A particularly regrettable non-realization: Sound Wave, a gigantic tidal wave sculptured out of 250 upright pianos, which he conceived for the 25th anniversary of London’s Albert Hall. We feel your pain, Dave, we feel your pain.
WORD MEETS IMAGE, THEY MATE
You may recall the super nifty PicLens from a couple of months ago. Now, we bring you the next big thing in image search: the Flickr Related Tag Browser. The ridiculously sleek app does just what the name implies: lets you search Flickr images by tag, but does it visually in a way that halves the process and doubles the joy of it.
When you do a search, you get a collage of images tagged with that word, but you also get a tag cloud of contextually relevant images. It’s like the app thinks one step ahead for you and generating your next related keyword. You can click each tag in the cloud to sample the resulting images with another collage that pops up in the center.

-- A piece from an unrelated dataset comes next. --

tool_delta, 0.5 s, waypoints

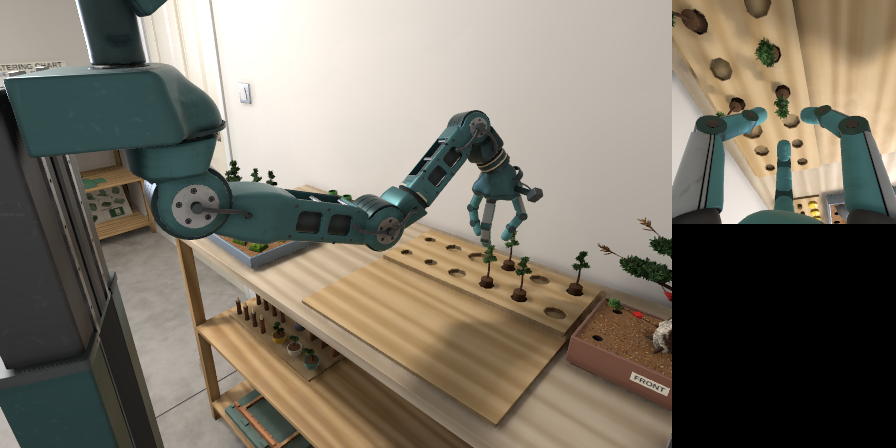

You can keep scrolling through image results right there in the center collage, or you blow up a specific image thumbnail for a closer look. From there, you can either keep browsing the thumbnails if the image is no good, or click straight through to its Flickrs page to snag it.
The app is the work of freelance interactive designer Felix Turner, a Flash whiz who helped build the now-ubiquitous Brightcove video players.
This week’s Untrivia is a different take on data, inspired by a new branch of the “found objects” art genre. We like to call these new digital artists “binary sculptors” — because the found “objects” are sets and patterns of mined data that they use much in the way traditional sculptors use mined ore, transforming the raw material into compelling visual art.
One such remarkable binary sculptor is artist and real-time visual performer Paul Prudence, who uses a software called Daub to project the digital data of a video stream onto a “brush” moving in 3D space, creating a neo-surrealist morphing mesh.
And speaking of video streams and data, it seems like Prudence won’t be out of raw material anytime soon. In February alone, Americans viewed 10.1 billion online videos, up 66% from last year. The average time spent watching web video that month? 204 minutes.